Report #22422
[bug\_fix] canceling statement due to lock timeout during migration \(PostgreSQL\)
For index creation, use CREATE INDEX CONCURRENTLY to avoid holding an AccessExclusiveLock that blocks reads and writes. For ALTER TABLE operations on large tables, use online schema change tools \(e.g., pg-online-schema-change\) that use trigger-based replication to a new table, or set lock\_timeout low and implement retry logic with exponential backoff.
Journey Context:
A DevOps engineer runs a migration to add an index on a 500GB users table in a 24/7 production service. They execute 'CREATE INDEX idx\_users\_email ON users\(email\);'. The command hangs for 30 minutes. Suddenly, monitoring alerts fire as API latency spikes to 30 seconds—queries are queuing behind the AccessExclusiveLock held by the index creation. The engineer cancels the query with Ctrl-C, but the damage is done: the partial index creation must be rolled back, which takes another 20 minutes. Researching PostgreSQL documentation reveals the CONCURRENTLY option: 'CREATE INDEX CONCURRENTLY' builds the index without blocking writes \(though it takes longer and uses more CPU\). For the subsequent migration to add a non-nullable column with a default, they discover that standard ALTER TABLE rewrites the entire table, holding an exclusive lock for hours.
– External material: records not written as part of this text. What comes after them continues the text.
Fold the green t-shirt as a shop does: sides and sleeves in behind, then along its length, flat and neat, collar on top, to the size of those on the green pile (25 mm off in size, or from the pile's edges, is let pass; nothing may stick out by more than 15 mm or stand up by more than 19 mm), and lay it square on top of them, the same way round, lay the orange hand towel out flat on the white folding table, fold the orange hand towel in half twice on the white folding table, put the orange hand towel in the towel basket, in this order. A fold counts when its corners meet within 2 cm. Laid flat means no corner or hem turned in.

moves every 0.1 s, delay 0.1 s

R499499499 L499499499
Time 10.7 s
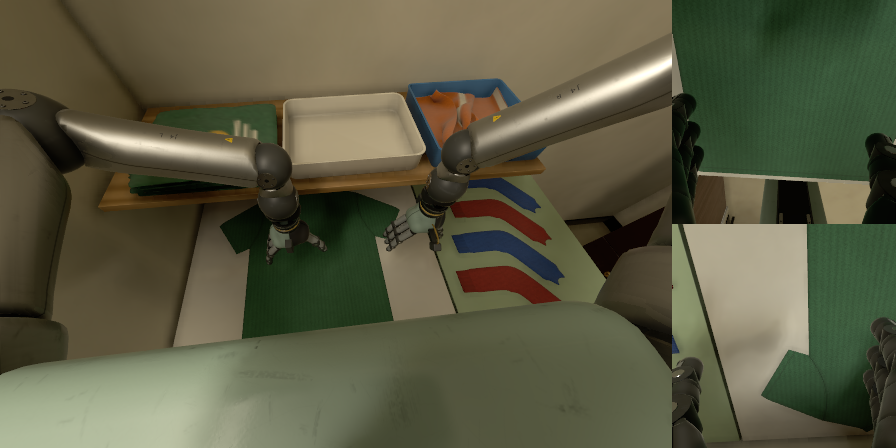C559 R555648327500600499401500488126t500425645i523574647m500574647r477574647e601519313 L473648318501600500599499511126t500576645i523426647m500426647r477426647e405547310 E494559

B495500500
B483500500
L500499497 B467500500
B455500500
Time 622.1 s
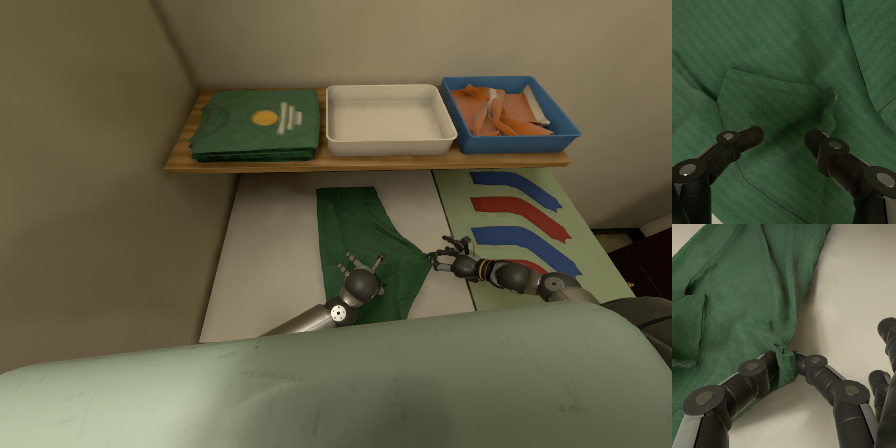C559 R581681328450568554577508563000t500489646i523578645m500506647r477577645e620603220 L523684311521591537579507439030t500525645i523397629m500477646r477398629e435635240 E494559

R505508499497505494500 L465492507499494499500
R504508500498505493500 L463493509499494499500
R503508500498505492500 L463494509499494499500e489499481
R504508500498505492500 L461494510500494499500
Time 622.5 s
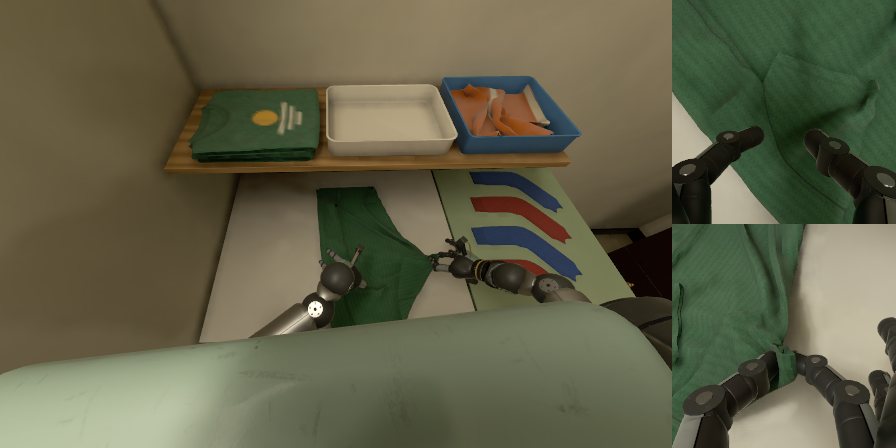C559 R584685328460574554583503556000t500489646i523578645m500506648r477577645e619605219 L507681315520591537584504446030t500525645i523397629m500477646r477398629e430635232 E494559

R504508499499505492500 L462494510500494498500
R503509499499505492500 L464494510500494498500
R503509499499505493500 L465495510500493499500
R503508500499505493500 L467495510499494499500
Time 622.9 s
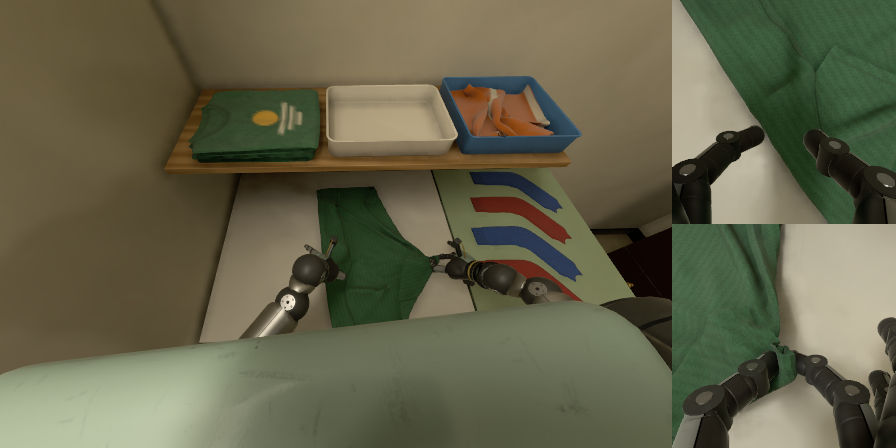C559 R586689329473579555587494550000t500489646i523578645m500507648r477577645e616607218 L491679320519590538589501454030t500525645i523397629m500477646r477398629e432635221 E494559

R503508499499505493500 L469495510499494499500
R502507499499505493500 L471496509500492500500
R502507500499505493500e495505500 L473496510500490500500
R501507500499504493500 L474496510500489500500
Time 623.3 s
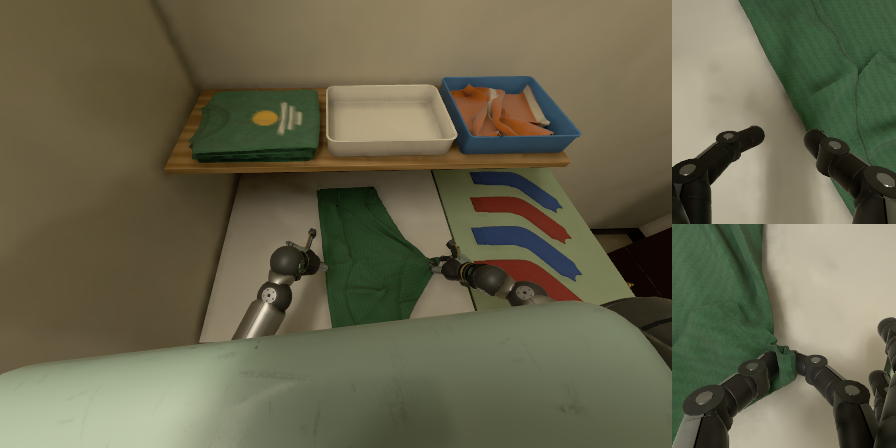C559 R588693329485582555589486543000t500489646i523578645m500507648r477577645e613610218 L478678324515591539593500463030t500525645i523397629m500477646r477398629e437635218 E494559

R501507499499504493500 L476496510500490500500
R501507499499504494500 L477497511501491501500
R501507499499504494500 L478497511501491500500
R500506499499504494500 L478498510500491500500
The final solution uses CREATE INDEX CONCURRENTLY for all index additions, and for complex schema changes, employs the 'pg-online-schema-change' tool \(inspired by Percona's pt-online-schema-change\). This tool creates a new table with the desired schema, installs triggers to sync changes from the old table, copies data in chunks, then swaps the tables using a brief lock. This allows zero-downtime migrations on terabyte-scale tables without lock timeouts.
⚠ Workarounds are unverified - always check before running. Confirmations show what worked for others, not a safety guarantee.